According to one Indian arts promoter more and more artists are turning their backs on Britain. Idrissa Soumaoro, a Malian musician expected to play in Manchester with the hugely popular Malian singers Amadou and Miryam. They made it so hard for him to get a visa, he never came. Grigory Sokolov, one of the greatest pianists ever has been a victim of the iniquitous system; the Caribbean dancer Vybz Kartel had to cancel his European tour because the UK would not grant him a visa and Iraqi artists were not allowed to attend an exhibition of their own work in Manchester. A survey by the GLA found 70 per cent of arts organisations have had programming badly affected by these asinine rules.

When successful and famous non-European visiting artists are treated like scum by our agencies, it is another small victory for the relentless xenophobes who next will want their land cleansed of any "foreign" presence. The biggest lie told by politicians (and their campaigning anti-immigration friends) is that "tolerance" of immigrants gets better if the state is hard on new incomers and visitors. The exact opposite happens. State bigotry leads to intolerance flooding into the lives of even third-generation migrants. I do not wish to slander those Britons who are receptive, fair, internationalist and egalitarian, but am describing those who are not, and who contaminate the air, creating a fog of prejudice. Nothing diminishes their hostility because they hate not what we do necessarily, but who we are.
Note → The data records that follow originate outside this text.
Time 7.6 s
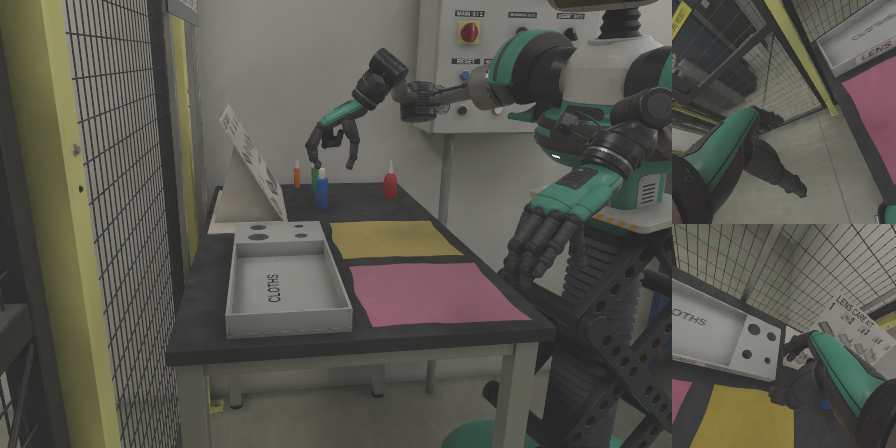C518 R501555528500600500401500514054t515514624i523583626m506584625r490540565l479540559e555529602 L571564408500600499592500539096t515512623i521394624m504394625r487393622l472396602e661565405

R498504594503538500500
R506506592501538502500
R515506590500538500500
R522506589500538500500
So, I am on Dateline London, BBC News Channel, on Saturday morning, discussing the News International saga and say, in jest, that Murdoch is a "bloody foreigner". It was a joke, guys. That was it. A deluge followed attacking all incomers, migrants, settlers, refugees, asylum seekers, Muslims, and most rancorously and tellingly, non-Anglo Saxons who don't quietly clean lavatories at dawn and instead overreach themselves.
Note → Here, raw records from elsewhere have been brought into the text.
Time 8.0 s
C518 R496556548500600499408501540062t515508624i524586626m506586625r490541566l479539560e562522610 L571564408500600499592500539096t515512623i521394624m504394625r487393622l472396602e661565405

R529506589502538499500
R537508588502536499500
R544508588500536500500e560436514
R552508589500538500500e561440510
Yes, I'm on this list of treacherous high achievers, so too the benign Lenny Henry, "that half-caste" Leona Lewis, Shami Chakrabarti, the Russian owners of The Independent, and Sayeeda Warsi, the co-chair of the Conservative Party – she really gets to them, she does. One prominent Asian businessman said to me just last week: "I get so sick of this, so sick, who do they think they are, or we are? I feel like shouting, 'I'm an Immigrant. Get Me Out of Here!' I have over nine hundred people working for me, many English – isn't that enough? Forty years and never taken a penny from the state. At a family wedding this year, half the guests didn't get visas. My company would collapse if I was as scared as them."

But they are scared, just as they have been of the Murdoch empire. The latter may lose its grip, but not the fear of immigration, which always brings out the worst in our leaders at the best of times. And these are not the best of times.